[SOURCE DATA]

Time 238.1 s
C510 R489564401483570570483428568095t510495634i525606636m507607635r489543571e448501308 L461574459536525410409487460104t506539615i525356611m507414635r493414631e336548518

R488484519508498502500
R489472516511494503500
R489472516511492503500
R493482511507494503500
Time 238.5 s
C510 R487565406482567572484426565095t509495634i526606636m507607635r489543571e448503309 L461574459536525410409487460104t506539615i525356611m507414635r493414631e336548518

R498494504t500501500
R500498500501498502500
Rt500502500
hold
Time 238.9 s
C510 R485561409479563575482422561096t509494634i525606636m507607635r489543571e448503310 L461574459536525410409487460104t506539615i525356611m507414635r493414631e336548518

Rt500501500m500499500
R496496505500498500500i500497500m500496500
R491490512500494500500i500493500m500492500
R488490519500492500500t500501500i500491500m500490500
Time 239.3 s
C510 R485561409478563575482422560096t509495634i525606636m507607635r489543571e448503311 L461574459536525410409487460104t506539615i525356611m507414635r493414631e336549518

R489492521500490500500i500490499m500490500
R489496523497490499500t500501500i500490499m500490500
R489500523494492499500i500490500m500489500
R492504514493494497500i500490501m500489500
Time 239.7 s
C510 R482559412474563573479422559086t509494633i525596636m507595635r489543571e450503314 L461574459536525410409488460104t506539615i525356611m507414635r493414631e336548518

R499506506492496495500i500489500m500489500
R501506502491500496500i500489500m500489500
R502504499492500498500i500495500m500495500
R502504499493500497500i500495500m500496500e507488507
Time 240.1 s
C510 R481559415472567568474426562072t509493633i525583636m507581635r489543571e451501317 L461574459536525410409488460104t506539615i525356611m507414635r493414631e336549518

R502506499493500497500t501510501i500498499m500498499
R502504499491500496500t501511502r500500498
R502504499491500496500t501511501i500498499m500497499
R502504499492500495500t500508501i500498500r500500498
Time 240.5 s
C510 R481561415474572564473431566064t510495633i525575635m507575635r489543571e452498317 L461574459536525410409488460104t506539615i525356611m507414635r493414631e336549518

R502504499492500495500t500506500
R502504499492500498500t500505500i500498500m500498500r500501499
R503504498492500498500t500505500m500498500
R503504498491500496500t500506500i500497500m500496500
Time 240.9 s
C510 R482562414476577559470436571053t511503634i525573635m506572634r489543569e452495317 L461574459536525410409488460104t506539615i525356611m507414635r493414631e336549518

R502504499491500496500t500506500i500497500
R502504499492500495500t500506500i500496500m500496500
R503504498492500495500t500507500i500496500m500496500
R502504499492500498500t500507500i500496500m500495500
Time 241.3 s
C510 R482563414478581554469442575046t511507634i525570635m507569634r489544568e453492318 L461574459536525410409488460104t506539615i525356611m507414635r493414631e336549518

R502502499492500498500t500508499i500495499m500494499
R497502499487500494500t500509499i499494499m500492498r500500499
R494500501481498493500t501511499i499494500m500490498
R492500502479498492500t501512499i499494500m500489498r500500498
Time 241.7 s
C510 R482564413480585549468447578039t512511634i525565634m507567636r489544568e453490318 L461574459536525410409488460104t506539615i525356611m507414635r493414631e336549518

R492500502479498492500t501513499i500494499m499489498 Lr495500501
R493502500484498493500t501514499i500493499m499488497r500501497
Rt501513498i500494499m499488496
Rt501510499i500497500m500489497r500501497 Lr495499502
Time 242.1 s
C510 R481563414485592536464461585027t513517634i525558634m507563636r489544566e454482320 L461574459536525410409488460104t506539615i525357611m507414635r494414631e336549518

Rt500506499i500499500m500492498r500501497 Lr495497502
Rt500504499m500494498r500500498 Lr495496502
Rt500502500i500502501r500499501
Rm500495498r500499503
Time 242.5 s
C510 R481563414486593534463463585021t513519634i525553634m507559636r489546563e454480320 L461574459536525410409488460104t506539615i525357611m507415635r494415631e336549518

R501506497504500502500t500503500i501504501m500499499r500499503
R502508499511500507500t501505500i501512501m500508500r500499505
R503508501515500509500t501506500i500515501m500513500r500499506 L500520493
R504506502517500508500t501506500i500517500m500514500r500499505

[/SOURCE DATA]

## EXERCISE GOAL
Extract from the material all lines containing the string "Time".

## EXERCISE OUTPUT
Time 238.1 s
Time 238.5 s
Time 238.9 s
Time 239.3 s
Time 239.7 s
Time 240.1 s
Time 240.5 s
Time 240.9 s
Time 241.3 s
Time 241.7 s
Time 242.1 s
Time 242.5 s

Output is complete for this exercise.